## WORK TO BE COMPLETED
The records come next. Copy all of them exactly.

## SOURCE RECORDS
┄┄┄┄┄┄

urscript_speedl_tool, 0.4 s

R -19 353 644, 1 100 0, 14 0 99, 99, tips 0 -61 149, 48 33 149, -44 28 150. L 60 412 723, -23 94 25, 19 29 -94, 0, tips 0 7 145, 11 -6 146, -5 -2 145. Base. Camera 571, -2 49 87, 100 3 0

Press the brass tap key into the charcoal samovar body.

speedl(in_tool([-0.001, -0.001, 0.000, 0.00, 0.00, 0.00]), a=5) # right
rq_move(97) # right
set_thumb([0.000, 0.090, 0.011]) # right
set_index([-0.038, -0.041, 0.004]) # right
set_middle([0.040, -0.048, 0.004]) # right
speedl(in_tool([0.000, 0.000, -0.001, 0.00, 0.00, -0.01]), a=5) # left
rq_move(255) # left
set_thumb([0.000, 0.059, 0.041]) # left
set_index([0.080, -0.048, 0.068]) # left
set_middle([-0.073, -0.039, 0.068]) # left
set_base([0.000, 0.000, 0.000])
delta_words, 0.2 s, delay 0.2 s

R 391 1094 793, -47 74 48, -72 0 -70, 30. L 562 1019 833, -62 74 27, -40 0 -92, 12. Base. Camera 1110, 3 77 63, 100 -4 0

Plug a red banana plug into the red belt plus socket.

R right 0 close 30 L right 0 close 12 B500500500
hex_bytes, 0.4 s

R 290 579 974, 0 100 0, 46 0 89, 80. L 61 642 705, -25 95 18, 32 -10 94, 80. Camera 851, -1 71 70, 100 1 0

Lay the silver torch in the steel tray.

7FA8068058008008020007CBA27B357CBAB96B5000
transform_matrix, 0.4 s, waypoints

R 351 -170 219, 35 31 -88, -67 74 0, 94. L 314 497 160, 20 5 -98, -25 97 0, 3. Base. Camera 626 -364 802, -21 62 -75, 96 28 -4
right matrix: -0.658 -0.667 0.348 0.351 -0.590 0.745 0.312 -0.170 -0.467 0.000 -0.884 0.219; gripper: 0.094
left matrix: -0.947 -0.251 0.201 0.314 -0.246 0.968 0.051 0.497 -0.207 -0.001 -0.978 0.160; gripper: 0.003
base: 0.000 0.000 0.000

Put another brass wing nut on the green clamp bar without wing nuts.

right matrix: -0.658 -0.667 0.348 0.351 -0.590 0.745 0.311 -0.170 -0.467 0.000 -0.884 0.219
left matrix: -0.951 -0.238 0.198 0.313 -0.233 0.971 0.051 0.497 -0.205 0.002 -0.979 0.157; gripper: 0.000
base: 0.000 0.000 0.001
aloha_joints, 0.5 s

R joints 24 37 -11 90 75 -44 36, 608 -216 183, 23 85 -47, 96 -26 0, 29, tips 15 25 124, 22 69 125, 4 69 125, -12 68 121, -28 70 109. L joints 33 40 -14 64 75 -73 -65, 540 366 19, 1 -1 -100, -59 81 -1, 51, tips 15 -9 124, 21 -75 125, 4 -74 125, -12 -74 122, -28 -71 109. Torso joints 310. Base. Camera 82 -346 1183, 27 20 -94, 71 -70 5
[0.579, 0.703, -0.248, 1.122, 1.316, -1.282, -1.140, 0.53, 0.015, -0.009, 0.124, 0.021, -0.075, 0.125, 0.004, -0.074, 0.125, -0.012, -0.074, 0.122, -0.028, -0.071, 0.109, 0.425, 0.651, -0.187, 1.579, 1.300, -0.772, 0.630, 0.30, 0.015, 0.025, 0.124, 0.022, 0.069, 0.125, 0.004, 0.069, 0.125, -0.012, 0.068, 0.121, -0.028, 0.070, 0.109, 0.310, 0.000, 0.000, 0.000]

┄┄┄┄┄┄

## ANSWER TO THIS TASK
urscript_speedl_tool, 0.4 s

R -19 353 644, 1 100 0, 14 0 99, 99, tips 0 -61 149, 48 33 149, -44 28 150. L 60 412 723, -23 94 25, 19 29 -94, 0, tips 0 7 145, 11 -6 146, -5 -2 145. Base. Camera 571, -2 49 87, 100 3 0

Press the brass tap key into the charcoal samovar body.

speedl(in_tool([-0.001, -0.001, 0.000, 0.00, 0.00, 0.00]), a=5) # right
rq_move(97) # right
set_thumb([0.000, 0.090, 0.011]) # right
set_index([-0.038, -0.041, 0.004]) # right
set_middle([0.040, -0.048, 0.004]) # right
speedl(in_tool([0.000, 0.000, -0.001, 0.00, 0.00, -0.01]), a=5) # left
rq_move(255) # left
set_thumb([0.000, 0.059, 0.041]) # left
set_index([0.080, -0.048, 0.068]) # left
set_middle([-0.073, -0.039, 0.068]) # left
set_base([0.000, 0.000, 0.000])
delta_words, 0.2 s, delay 0.2 s

R 391 1094 793, -47 74 48, -72 0 -70, 30. L 562 1019 833, -62 74 27, -40 0 -92, 12. Base. Camera 1110, 3 77 63, 100 -4 0

Plug a red banana plug into the red belt plus socket.

R right 0 close 30 L right 0 close 12 B500500500
hex_bytes, 0.4 s

R 290 579 974, 0 100 0, 46 0 89, 80. L 61 642 705, -25 95 18, 32 -10 94, 80. Camera 851, -1 71 70, 100 1 0

Lay the silver torch in the steel tray.

7FA8068058008008020007CBA27B357CBAB96B5000
transform_matrix, 0.4 s, waypoints

R 351 -170 219, 35 31 -88, -67 74 0, 94. L 314 497 160, 20 5 -98, -25 97 0, 3. Base. Camera 626 -364 802, -21 62 -75, 96 28 -4
right matrix: -0.658 -0.667 0.348 0.351 -0.590 0.745 0.312 -0.170 -0.467 0.000 -0.884 0.219; gripper: 0.094
left matrix: -0.947 -0.251 0.201 0.314 -0.246 0.968 0.051 0.497 -0.207 -0.001 -0.978 0.160; gripper: 0.003
base: 0.000 0.000 0.000

Put another brass wing nut on the green clamp bar without wing nuts.

right matrix: -0.658 -0.667 0.348 0.351 -0.590 0.745 0.311 -0.170 -0.467 0.000 -0.884 0.219
left matrix: -0.951 -0.238 0.198 0.313 -0.233 0.971 0.051 0.497 -0.205 0.002 -0.979 0.157; gripper: 0.000
base: 0.000 0.000 0.001
aloha_joints, 0.5 s

R joints 24 37 -11 90 75 -44 36, 608 -216 183, 23 85 -47, 96 -26 0, 29, tips 15 25 124, 22 69 125, 4 69 125, -12 68 121, -28 70 109. L joints 33 40 -14 64 75 -73 -65, 540 366 19, 1 -1 -100, -59 81 -1, 51, tips 15 -9 124, 21 -75 125, 4 -74 125, -12 -74 122, -28 -71 109. Torso joints 310. Base. Camera 82 -346 1183, 27 20 -94, 71 -70 5
[0.579, 0.703, -0.248, 1.122, 1.316, -1.282, -1.140, 0.53, 0.015, -0.009, 0.124, 0.021, -0.075, 0.125, 0.004, -0.074, 0.125, -0.012, -0.074, 0.122, -0.028, -0.071, 0.109, 0.425, 0.651, -0.187, 1.579, 1.300, -0.772, 0.630, 0.30, 0.015, 0.025, 0.124, 0.022, 0.069, 0.125, 0.004, 0.069, 0.125, -0.012, 0.068, 0.121, -0.028, 0.070, 0.109, 0.310, 0.000, 0.000, 0.000]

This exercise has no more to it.